Acordamos às cinco. Meia hora depois Elma e eu já estávamos em frente ao Centre Municipal de Cultura Popular de Sant Andreu. Chovia uma chuva fina e persistente. Sem direito a voto como estrangeiro, e com um posicionamento ainda em construção sobre o tema — tendendo, já naquele momento, a uma visão crítica do chamado processo, talvez pelo meu natural distanciamento emocional como recém-imigrado ao país — , disse à Elma que, caso a polícia chegasse com violência, eu não defenderia o colégio. Por vários motivos, aquela não era a minha causa. Como de costume, ela disse entender perfeitamente, mas completou que só sairia dali depois de haver votado. Eu fiquei do seu lado.

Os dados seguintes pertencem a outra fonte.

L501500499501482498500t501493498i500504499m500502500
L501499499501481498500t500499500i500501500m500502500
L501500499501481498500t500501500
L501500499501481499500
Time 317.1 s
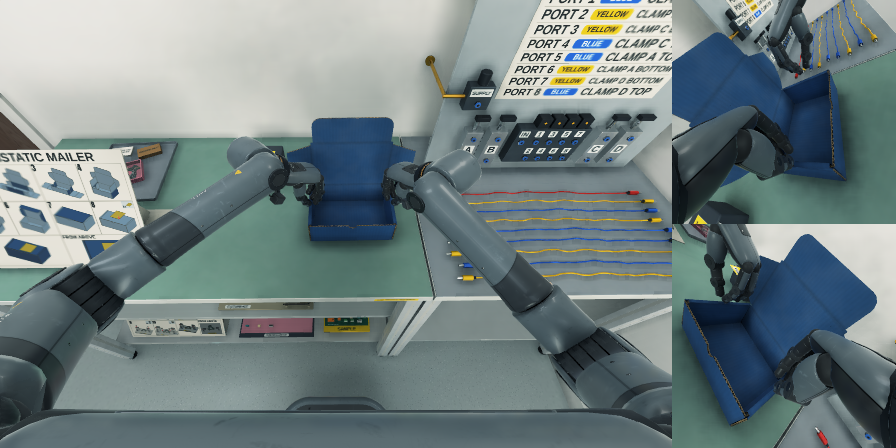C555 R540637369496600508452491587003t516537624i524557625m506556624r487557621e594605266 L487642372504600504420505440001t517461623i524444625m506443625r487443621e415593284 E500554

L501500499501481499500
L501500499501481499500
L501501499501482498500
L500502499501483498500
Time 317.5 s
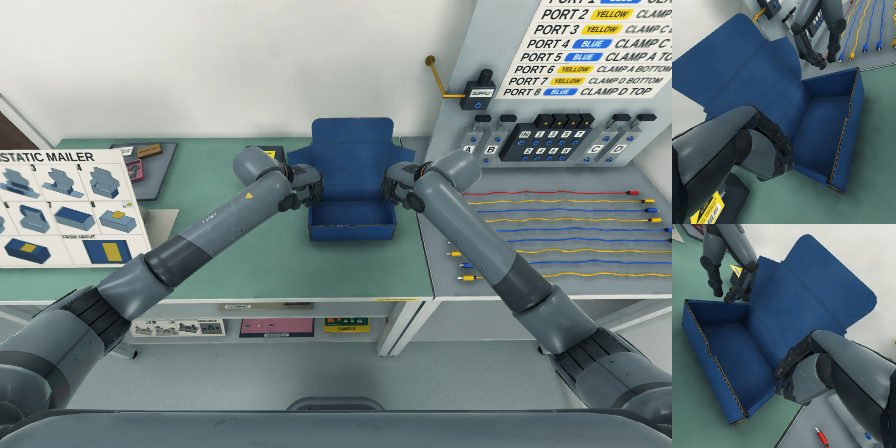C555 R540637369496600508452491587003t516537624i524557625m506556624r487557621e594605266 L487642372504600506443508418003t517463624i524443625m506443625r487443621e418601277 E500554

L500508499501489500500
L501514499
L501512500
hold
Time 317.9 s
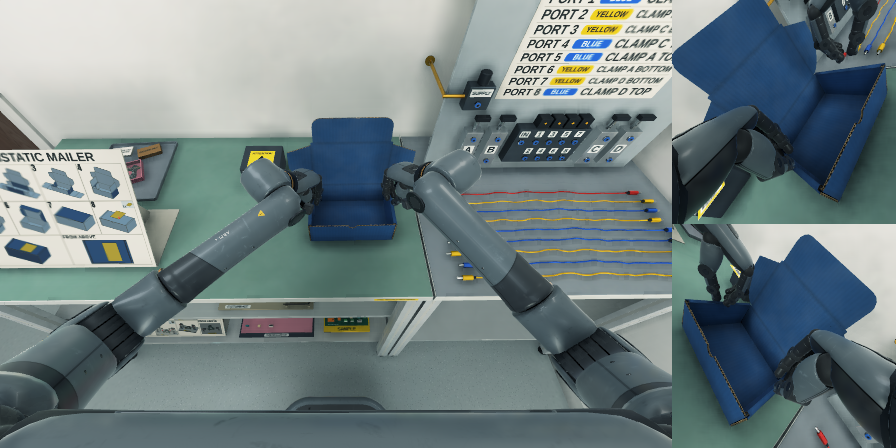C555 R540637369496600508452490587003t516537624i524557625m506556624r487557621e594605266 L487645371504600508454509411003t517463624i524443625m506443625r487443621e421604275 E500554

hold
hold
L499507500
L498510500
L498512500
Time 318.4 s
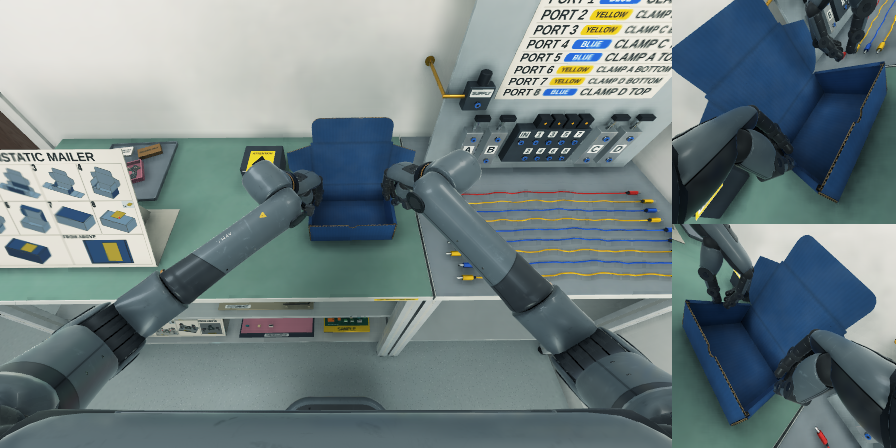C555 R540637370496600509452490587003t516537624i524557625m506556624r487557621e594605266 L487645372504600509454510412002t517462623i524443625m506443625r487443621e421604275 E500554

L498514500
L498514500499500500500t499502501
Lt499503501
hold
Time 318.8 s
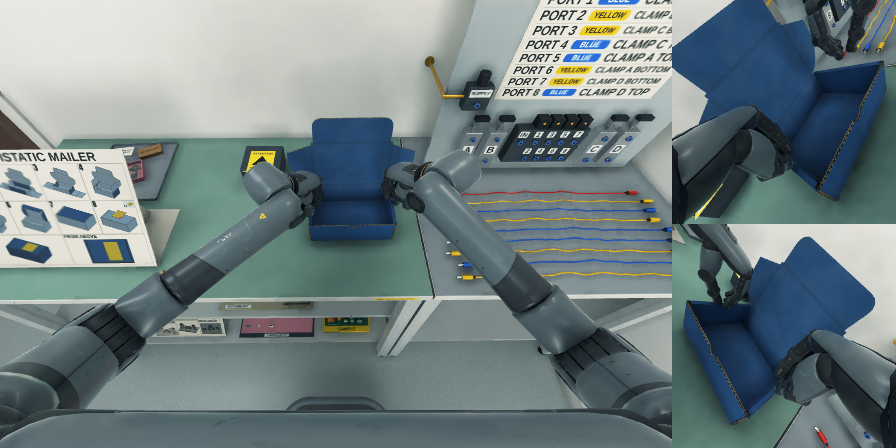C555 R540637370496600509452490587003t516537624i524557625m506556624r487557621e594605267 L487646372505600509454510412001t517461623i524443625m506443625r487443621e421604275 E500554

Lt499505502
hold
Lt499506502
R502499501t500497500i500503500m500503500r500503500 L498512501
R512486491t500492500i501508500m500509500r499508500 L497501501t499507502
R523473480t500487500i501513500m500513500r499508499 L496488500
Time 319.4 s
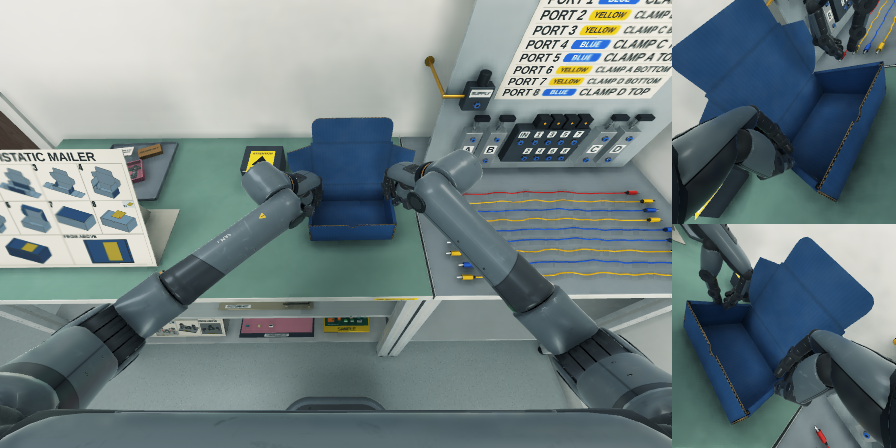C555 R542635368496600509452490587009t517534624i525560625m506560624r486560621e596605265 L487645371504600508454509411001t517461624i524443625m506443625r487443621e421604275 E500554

Chegaram as urnas, depois a polícia local, e uma fila começou a formar-se à medida que mais e mais gente aparecia. Os dois ou três policiais apenas observavam. O clima, em geral tranquilo, ficava mais tenso apenas quando o som de alguma sirene se aproximava e logo se perdia no fundo de alguma das avenidas dos arredores. Um helicóptero da polícia nacional sobrevoava o bairro de meia em meia hora, seguido sempre da vaia da agora pequena multidão que se concentrava.

A manhã passava com a incerteza sobre se haveria ou não votação. Alguém com acesso às mesas gritava que o sistema havia caído outra vez. Todos se impacientavam. Os responsáveis pediam calma.

Por volta do meio-dia, me reaproximo da fila com um café, mas não a encontro. Já são mais de seis horas em pé. Forço a passagem e nossos olhares por fim se cruzam: o sistema havia voltado, ela me explica, e eles finalmente poderiam entrar. A massa de gente que se concentra perto da porta já não pode mais formar uma fila organizada. Perco-a de vista outro vez, mas vejo que cruza a porta e baixa às mesas de votação. Espero em meio às centenas de votantes ainda do lado de fora, poucos minutos passam. A vejo saindo, a carteira de identidade ainda nas mãos. Abro passagem e nos abraçamos forte, ela ainda incrédula por haver conseguido colocar o papel dentro da urna. Contenho as lágrimas. Seguimos exaustos para casa.

Naquele dia cinza marcado pela violência covarde eu agradeci por as ruas estarem ocupadas e não serem somente minhas. Num domingo chuvoso, poucos são os que tiram o nariz pra fora, como aqui costumam dizer. A não ser que estejam quebrando ossos e arrancando chumaços de cabelo de senhoras indefesas que querem apenas responder a uma pergunta com um sim ou com um não.